University of Oxford to receive £4m to fund three coronavirus research projects
The University of Oxford is to receive more than £4 million from the government to fund three coronavirus research projects.
Business Secretary Alok Sharma announced on Monday that six research projects across the UK will benefit overall from a share of £20 million in government funding.
The three projects which will benefit at the University of Oxford include a team developing a new vaccine against COVID-19, a clinical trial which is testing if existing or new drugs can help patients hospitalised with the virus and another which is developing manufacturing processes so a vaccine could be made available to high-risk groups as quickly as possible.
DEVELOPING A NEW VACCINE: Professor Sarah Gilbert, University of Oxford - £2.2 million
The team are already developing a new vaccine against the COVID-19, as they initiated vaccine development as soon as the genetic sequence of the novel coronavirus was released.
This funding will support preclinical testing of the new vaccine, vaccine manufacturing and then clinical trials in people.
The first stage of human testing will be in adults aged 18-50, later expanding the trial to adults over 50 years and school age children.
The vaccine is made from a harmless virus, an adenovirus, which has been altered to produce the surface spike protein of the coronavirus after vaccination, to prime the immune system to recognise and attack the coronavirus.
If the vaccine is shown to be safe and effective in these earlier trials, vaccine manufacturing will be scaled up for larger studies.
The vaccine utilises the same technique as a vaccine the team previously developed for the closely related MERS coronavirus, which showed promise in animal and early-stage human testing.

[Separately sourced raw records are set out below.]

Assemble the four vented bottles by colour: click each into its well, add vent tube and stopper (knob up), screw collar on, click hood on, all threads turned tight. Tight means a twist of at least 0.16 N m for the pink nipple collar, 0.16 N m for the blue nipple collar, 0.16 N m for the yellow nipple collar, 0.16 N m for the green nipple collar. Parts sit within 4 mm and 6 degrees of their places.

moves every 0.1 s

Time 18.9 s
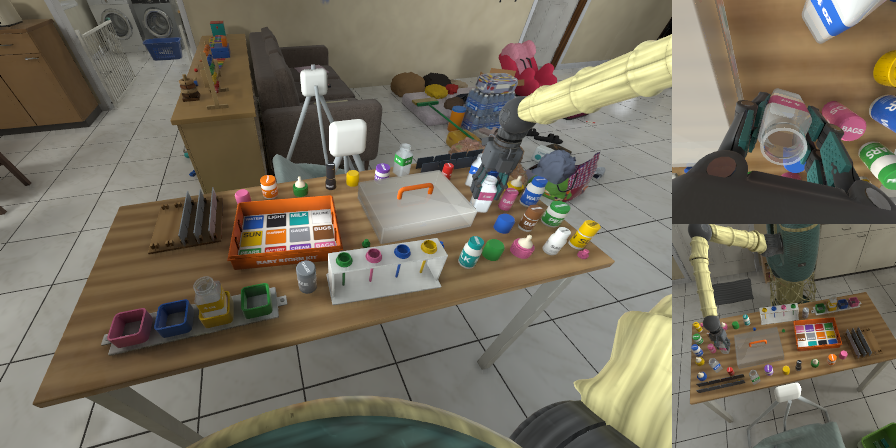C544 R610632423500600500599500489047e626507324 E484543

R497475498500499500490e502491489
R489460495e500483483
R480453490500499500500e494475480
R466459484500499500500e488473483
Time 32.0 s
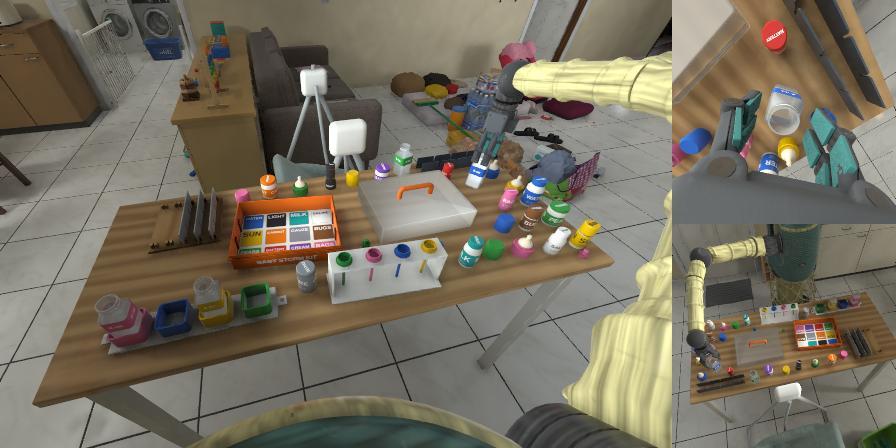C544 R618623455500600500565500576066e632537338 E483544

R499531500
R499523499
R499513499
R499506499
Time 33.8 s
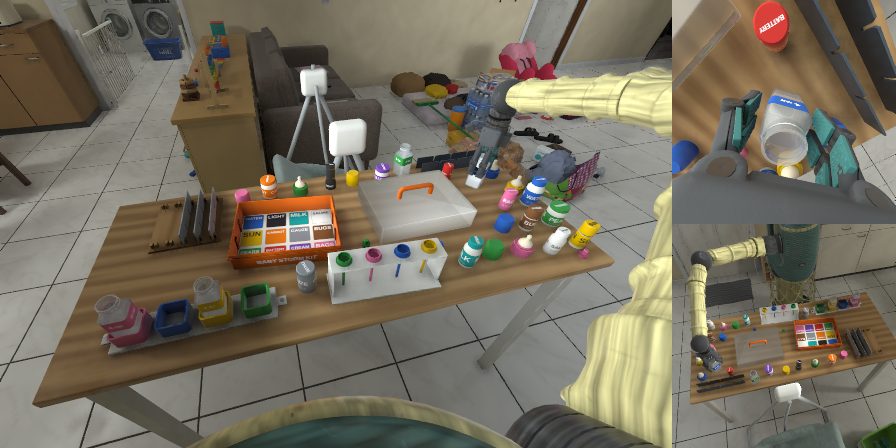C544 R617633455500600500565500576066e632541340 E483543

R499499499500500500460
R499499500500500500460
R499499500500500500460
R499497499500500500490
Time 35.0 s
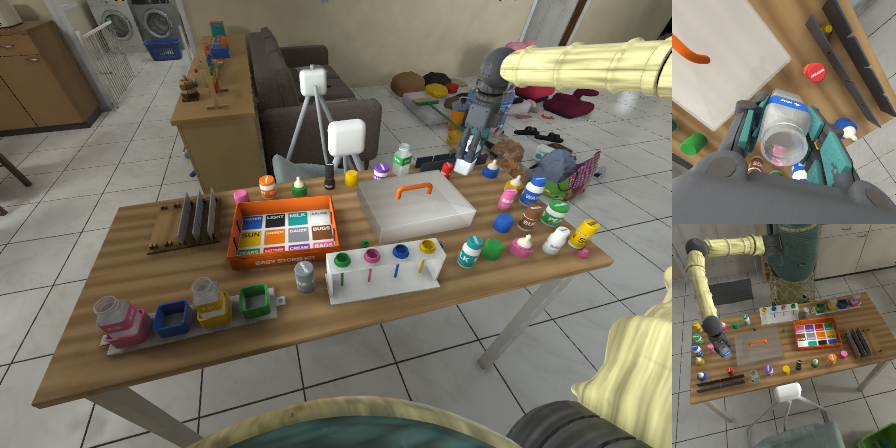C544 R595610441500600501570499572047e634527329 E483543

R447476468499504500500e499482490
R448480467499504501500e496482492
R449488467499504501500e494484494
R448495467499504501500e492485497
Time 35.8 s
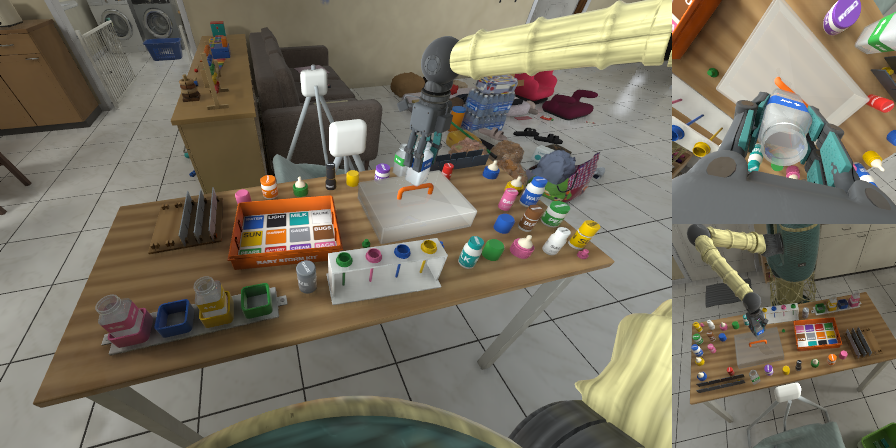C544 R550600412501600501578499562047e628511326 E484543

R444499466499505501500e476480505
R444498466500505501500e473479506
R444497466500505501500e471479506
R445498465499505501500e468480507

This earlier research was funded by the UK Vaccines Network (a DHSC and UKRI initiative) in 2018.
A CLINICAL TRIAL: Professor Peter Horby, University of Oxford - £2.1 million
A clinical trial has started in the UK to test if existing or new drugs can help patients hospitalised with confirmed COVID-19.
The drugs will be tested to see if they are safe and effective when added to the usual standard of care.
The trial will have an ‘adaptive’ design, meaning it can test new therapies as they become available.
The first two therapies to be tested will be HIV drugs: lopinavir-ritonavir and low-dose corticosteroids.
The trial is called Randomised Evaluation of COVID-19 Therapy (RECOVERY).
The research team’s ambitious aim is to have data available to inform patient treatment within three months.
DEVELOPING MANUFACTURING PROCESSES: Dr Sandy Douglas, University of Oxford – £0.4 million
The team are aiming to develop manufacturing processes for producing harmless virus, adenovirus vaccines at a million-dose scale, so that - if clinical trials are successful - a vaccine could be made available to high-risk groups as quickly as possible.
They are working with Professor Sarah Gilbert’s team, who are developing promising novel coronavirus vaccines by modifying harmless adenoviruses.